State agency of alabama and georgia, US

The Historic Chattahoochee Commission (HCC), a state agency of both Alabama and Georgia, promotes heritage tourism, history education, and historic preservation in an eighteen county area in Alabama and Georgia marketed as the "Chattahoochee Trace." The region is centered on the lower Chattahoochee River where it forms the boundary between the states.

== History ==
Originally organized in 1970, in 1978 the Georgia General Assembly and the Alabama Legislature passed identical legislation to establish an interstate compact for the operation of the Commission. Final approval of the compact came in October of that year when the same bill cleared the U.S. Congress and President Jimmy Carter signed it into law. The organization maintains offices in Eufaula, Alabama and LaGrange, Georgia.

Alabama counties include Barbour, Chambers, Dale, Henry, Houston, Lee, and Russell; Georgia counties include Chattahoochee, Clay, Decatur, Early, Harris, Muscogee, Quitman, Randolph, Seminole, Stewart, and Troup.

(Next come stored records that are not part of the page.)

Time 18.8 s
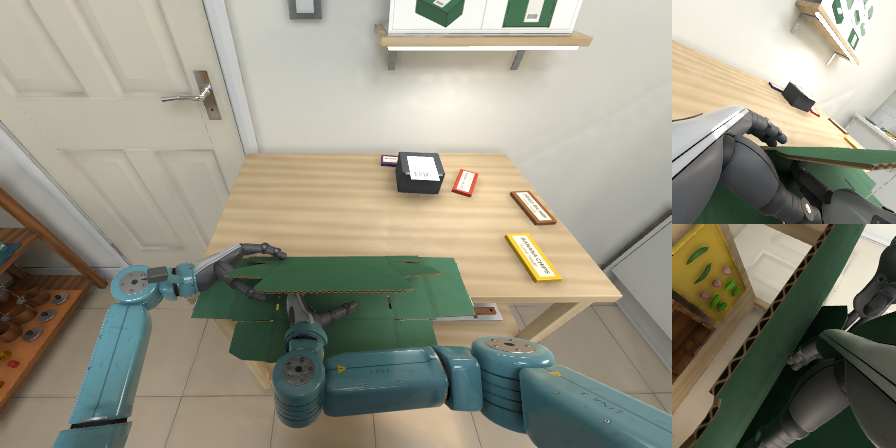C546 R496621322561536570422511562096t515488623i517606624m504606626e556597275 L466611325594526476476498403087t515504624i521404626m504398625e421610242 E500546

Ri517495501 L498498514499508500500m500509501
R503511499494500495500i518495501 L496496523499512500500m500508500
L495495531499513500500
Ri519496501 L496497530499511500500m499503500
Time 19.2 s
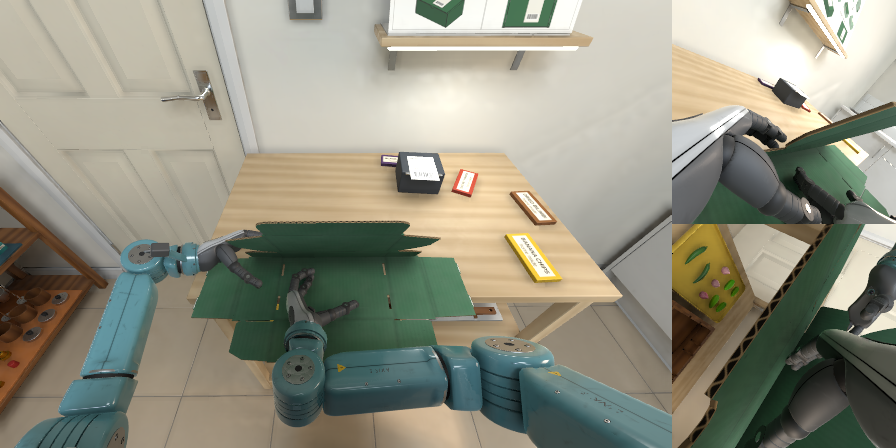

Presently the Commission is funded by both Alabama and Georgia. The HCC is the only tourism/preservation agency in the nation with official authority to cross state lines to pursue goals common to all counties involved.

== Events ==
The HCC's numerous programs and projects educate residents and visitors about the unique cultural and natural heritage of the Chattahoochee Trace region and stimulate economic development through tourism. Activities include:

- Grants – providing financial support to a range of innovative public history, education, publishing, tourism, and preservation projects
- Scholarship, Publication and Education – the HCC has published over 30 books on regional history, has sponsored folklife and agritourism research projects, and produced a Heritage Education Unit for use in local schools
- Historical Markers and Historic Site Interpretation – the HCC has erected over 300 historical markers commemorating important people, places, and events in regional history, and guided the creation of the renowned Chattahoochee Indian Heritage Center. It also operates the Hart House, a ca. 1850 home that serves as its Alabama office, as a house museum.
- Heritage Tourism Advocacy – the HCC annually distributes thousands of brochures throughout the Southeast and nation promoting the attractions of the Chattahoochee Trace region of Georgia and Alabama, publishes a monthly calendar of events, and has sponsored familiarization tours for travel writers to bring national attention to the area
- Community Service – the HCC is a partner in several praiseworthy charitable and community development initiatives

== Dissolution ==
The HCC ceased to exist in 2018. After failure to receive annual appropriations from the State of Alabama for eight fiscal years, the HCC’s board of directors voted to dissolve the organization.